リリース

高速道路リニューアル工事に使用する新方式の半断面床版取替機を開発

クレーン規格外装置の導入により施工期間の大幅な短縮を実現

2023年11月9日
大成建設株式会社

 大成建設株式会社(社長:相川善郎)は、株式会社北川鉄工所(会長兼社長:北川祐治)と共同で、高速道路リニューアル工事の大幅な工期短縮を実現する新方式の半断面床版取替機※1を開発しました。本取替機は、巻上装置と移動装置が独立し、クレーンに分類されない構造を取り入れ、架台やレール等が不要な車輪自走式を採用しています。当社の試算では、本方式の導入により、床版取替機の組立・解体および検査に要する日数を従来の1/3に、週末開放施工の場合の床版取替期間を従来の1/4にそれぞれ短縮することが可能になります。
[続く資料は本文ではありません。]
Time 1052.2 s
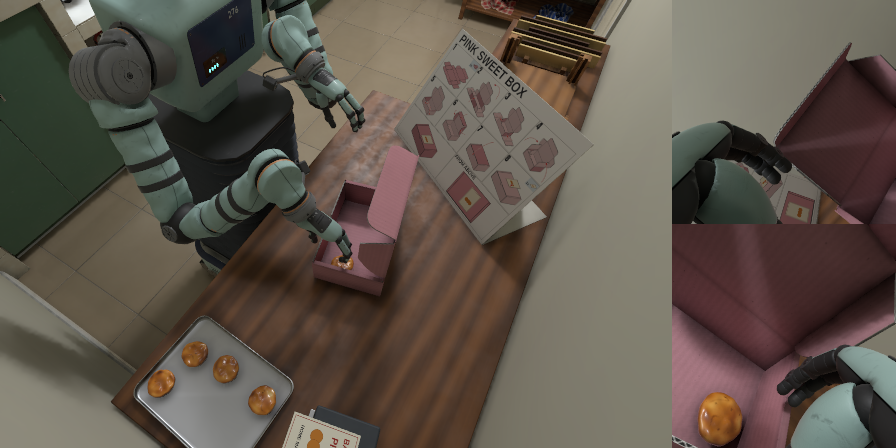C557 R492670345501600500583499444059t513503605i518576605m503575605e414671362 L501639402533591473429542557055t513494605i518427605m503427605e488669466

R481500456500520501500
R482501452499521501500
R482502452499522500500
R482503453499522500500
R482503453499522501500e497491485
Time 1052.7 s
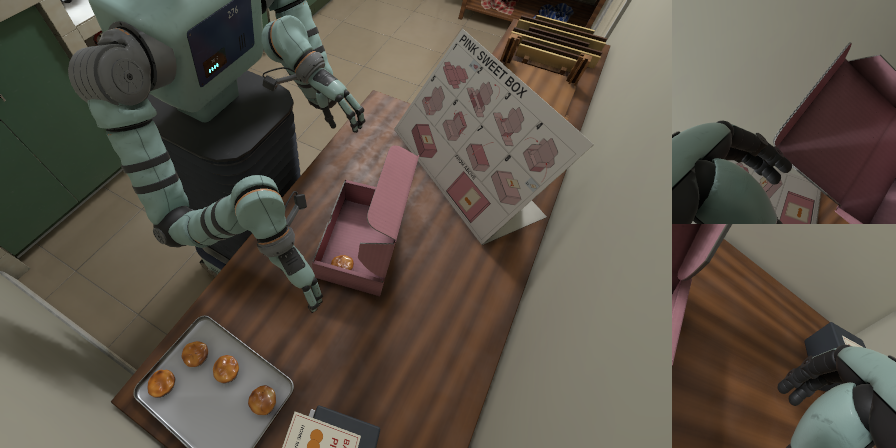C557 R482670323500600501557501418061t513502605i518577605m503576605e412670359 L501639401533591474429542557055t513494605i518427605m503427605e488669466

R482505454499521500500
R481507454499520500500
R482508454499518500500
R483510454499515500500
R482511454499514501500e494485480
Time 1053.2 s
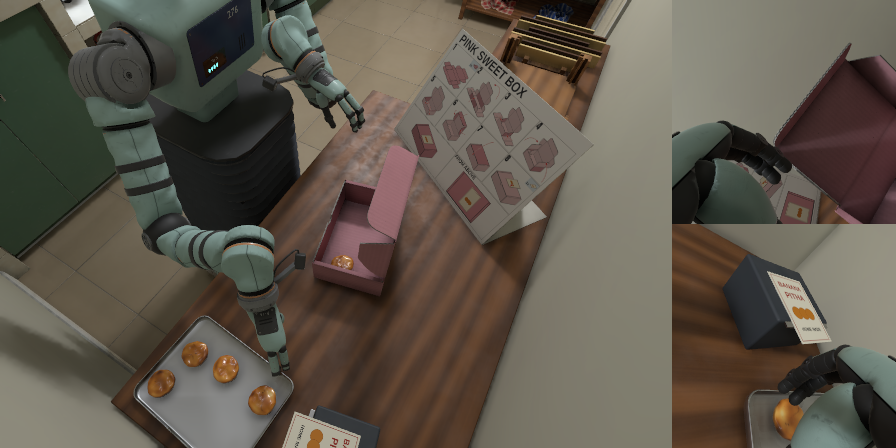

 近年、道路・橋梁をはじめとしたインフラ施設の老朽化が大きな社会問題となっています。中でも、高架構造の高速道路では、大型車両の通行量増加などによる部材の疲労、水・塩分のコンクリート内部進入による剥離・劣化、鉄筋腐食などを要因として「RC床版の劣化」が進行しており、劣化した床版などの取替えを安全かつ迅速に進める高速道路リニューアル工事の重要性が増しています。床版取替作業では、道路交通事情により従来の全面交通止め規制での施工から、道路の片側を通行させながら工事を行う「半断面施工」のニーズが増えてきています。しかし、これまでの半断面施工の床版取替機には以下のような課題がありました。

  • クレーンの構造規格に準拠した取替機は、使用前後で準備・組立・検査・解体などに時間を要するだけでなく、組立・解体には別途、補助クレーンが必要となる。

  • 取替機の組立・解体に際し、部材を搬出入する順番と方向、補助クレーンの場所等が固定されることがあり、施工条件により組立・解体が不可能な場合や施工場所の制約によりクレーン規格に準拠した機械を使用できないことがある。

  • 取替機の移動には架台・レール等の軌条が必要となる。

 このような背景から、従来の課題を解決し、交通規制期間および更新工事工程の短縮を可能とする高効率で高性能な床版取替機の開発が求められていました。
 そこで当社と北川鉄工所は、安全性と生産性に優れたクレーン規格適用外の半断面床版取替機を新規に開発しました。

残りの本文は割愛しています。